Wir müssen jedoch unterscheiden zwischen Bewältigen und Heilen. Wir können zwar unsere Gedanken so verbiegen, dass wir uns Glück einreden, aber dann bringen wir unsere Gedanken bloß unter Kontrolle, gehen den Problemen aber nicht auf den Grund. An unserem Hochgeschwindigkeitszug »Geist« fungieren die Gedanken wie eine Art angehängter Bremswagen. Wenn wir uns wirklich mit dem auseinandersetzen wollen, was an uns tagsüber zehrt und uns nachts überfällt, müssen wir nach vorn zur Lokomotive, genauer gesagt zum Maschinenwagen.

Psychotherapeuten und -therapeutinnen können uns dabei helfen, uns gedanklich neu zu orientieren und Gedanken umzuschreiben – also den Affen zu trainieren –, und einen ganz ähnlich eindimensionalen Zugang haben oft auch Meditierende: Sie versuchen, den Affen hinauszuwerfen.

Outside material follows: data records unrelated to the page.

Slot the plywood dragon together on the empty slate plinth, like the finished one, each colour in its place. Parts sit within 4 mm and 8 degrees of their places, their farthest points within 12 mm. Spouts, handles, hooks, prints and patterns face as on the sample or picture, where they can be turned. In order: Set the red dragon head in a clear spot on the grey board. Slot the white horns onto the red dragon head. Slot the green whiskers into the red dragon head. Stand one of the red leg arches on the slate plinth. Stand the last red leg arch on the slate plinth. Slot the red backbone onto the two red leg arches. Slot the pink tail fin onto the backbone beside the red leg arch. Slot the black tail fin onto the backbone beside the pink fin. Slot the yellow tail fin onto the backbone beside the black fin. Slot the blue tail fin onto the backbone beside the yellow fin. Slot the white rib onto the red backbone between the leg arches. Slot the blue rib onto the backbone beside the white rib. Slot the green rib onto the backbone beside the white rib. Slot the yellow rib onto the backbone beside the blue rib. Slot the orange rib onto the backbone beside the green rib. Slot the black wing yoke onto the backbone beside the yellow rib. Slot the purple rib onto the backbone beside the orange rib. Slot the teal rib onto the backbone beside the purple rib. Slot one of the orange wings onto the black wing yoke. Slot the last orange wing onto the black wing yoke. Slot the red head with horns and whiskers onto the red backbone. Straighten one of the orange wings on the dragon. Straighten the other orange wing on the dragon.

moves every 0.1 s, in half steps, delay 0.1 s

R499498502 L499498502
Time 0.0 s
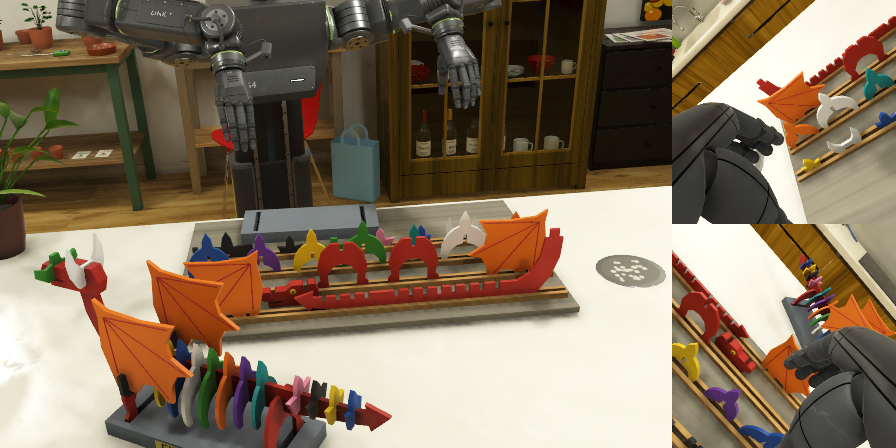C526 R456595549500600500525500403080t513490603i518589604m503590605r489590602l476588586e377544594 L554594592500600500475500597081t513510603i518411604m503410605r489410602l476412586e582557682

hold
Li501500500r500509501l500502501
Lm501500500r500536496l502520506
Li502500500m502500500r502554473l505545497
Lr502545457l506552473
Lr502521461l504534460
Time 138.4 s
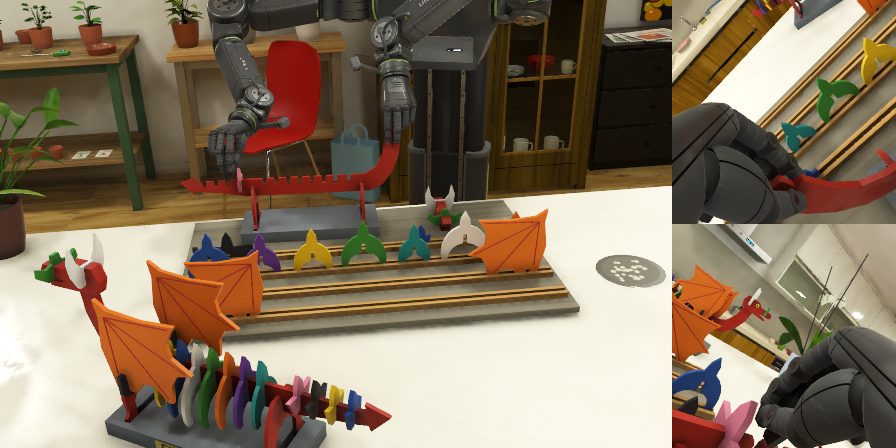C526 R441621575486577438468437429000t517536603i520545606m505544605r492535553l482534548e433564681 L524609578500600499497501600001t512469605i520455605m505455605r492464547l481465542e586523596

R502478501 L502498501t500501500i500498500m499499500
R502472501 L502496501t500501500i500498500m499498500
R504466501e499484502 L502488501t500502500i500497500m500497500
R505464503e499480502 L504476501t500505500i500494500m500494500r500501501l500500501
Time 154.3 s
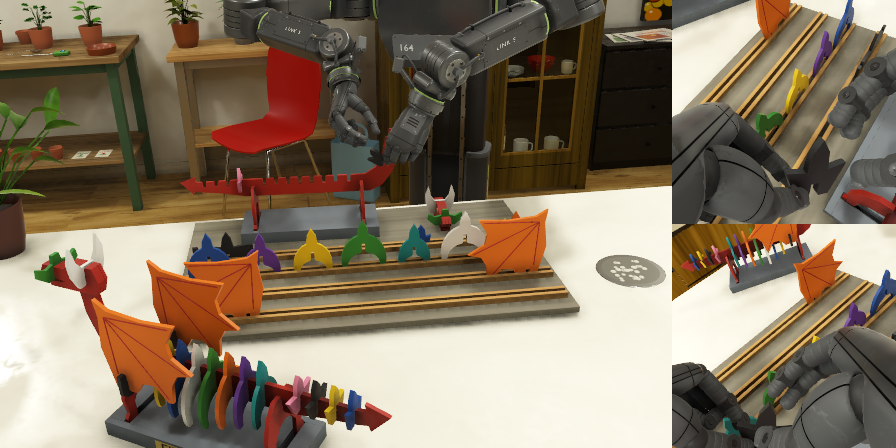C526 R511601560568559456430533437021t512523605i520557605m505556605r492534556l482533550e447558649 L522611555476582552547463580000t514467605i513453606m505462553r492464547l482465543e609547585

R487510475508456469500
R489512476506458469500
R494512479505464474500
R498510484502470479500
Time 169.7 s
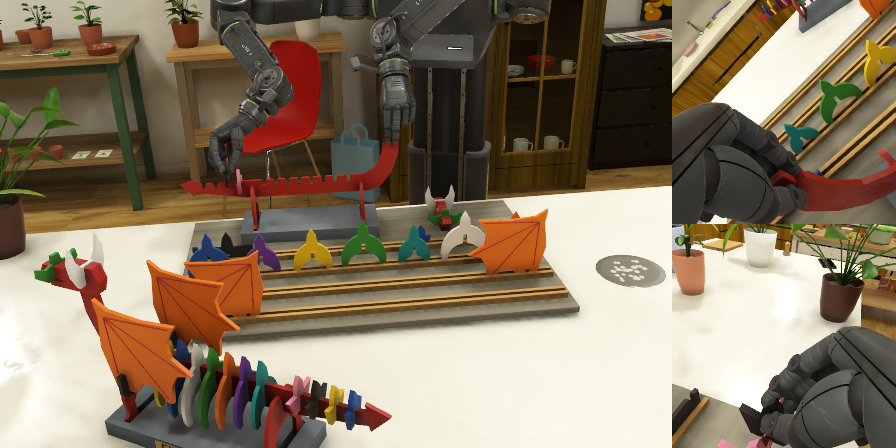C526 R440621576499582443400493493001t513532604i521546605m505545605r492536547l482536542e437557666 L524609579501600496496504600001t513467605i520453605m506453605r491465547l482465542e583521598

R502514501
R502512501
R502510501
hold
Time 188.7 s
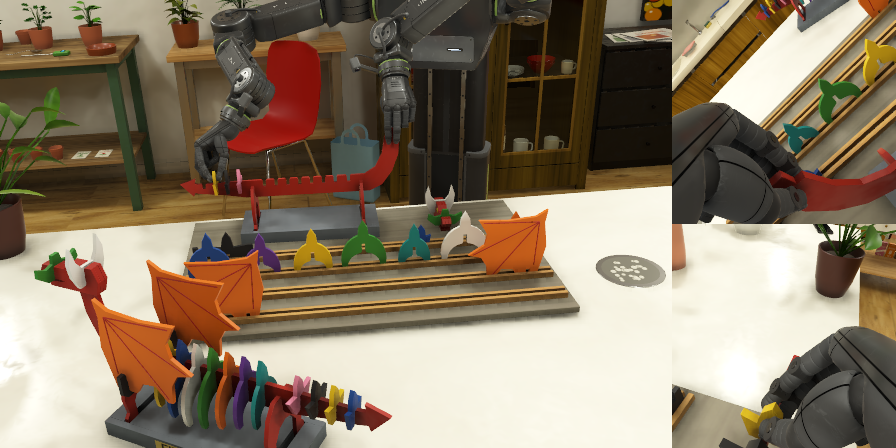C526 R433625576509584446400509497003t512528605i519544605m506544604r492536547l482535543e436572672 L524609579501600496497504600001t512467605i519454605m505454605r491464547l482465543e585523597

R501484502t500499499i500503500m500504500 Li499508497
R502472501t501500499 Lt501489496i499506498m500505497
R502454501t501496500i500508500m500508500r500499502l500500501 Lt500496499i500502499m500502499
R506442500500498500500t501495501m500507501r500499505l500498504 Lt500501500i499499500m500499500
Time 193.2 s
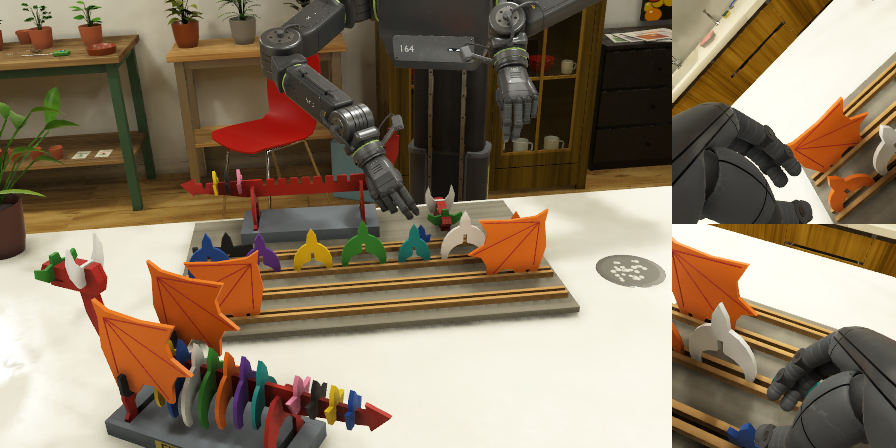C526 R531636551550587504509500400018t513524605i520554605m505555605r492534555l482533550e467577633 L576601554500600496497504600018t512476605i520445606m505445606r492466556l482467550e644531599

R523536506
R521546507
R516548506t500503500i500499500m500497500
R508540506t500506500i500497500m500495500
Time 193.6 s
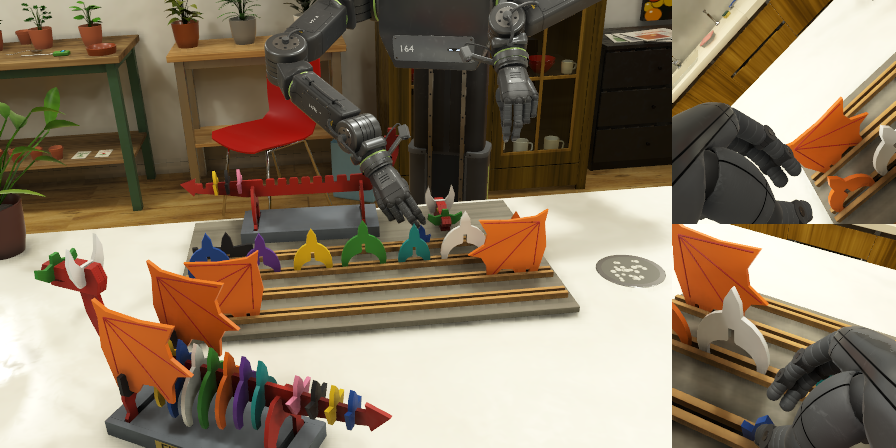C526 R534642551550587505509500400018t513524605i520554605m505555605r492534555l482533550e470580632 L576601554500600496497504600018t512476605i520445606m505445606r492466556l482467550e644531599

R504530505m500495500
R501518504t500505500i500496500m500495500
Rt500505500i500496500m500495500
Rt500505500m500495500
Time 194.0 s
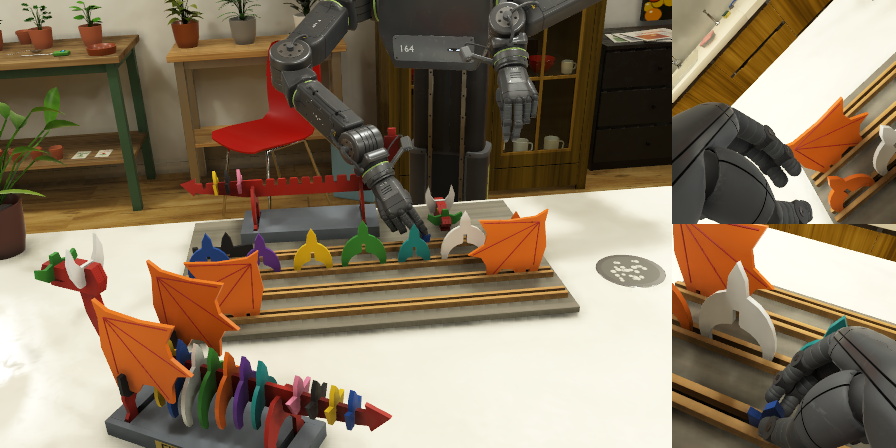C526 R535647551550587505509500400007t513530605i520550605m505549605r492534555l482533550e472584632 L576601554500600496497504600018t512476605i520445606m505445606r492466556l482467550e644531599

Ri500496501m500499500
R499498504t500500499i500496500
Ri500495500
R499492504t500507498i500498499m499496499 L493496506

In Meditationskreisen hat BUDDHAs Affen-Metapher bis heute oft einen negativen Touch: Als sei unser denkender Geist eine schmutzige, primitive, niedere Lebensform, die weder Erkenntnisse bietet, noch sonst einen Wert für uns hat; ein Haufen Müll, der an uns klebt (»Bring den Müll endlich raus!«). Doch diese Vorstellung widerspricht einem Grundprinzip der Neurowissenschaft: Das Gehirn kann nicht nichts tun. Es liegt in seiner Natur, ständig in Bewegung zu sein. Stell dir einmal vor, du sitzt am Lagerfeuer und verurteilst es dafür, dass es heiß ist. Klingt absurd und zwecklos, oder? Aber auf eine ganz vergleichbare Art versuchen viele Meditierende, ihren Affengeist im Zaum zu halten.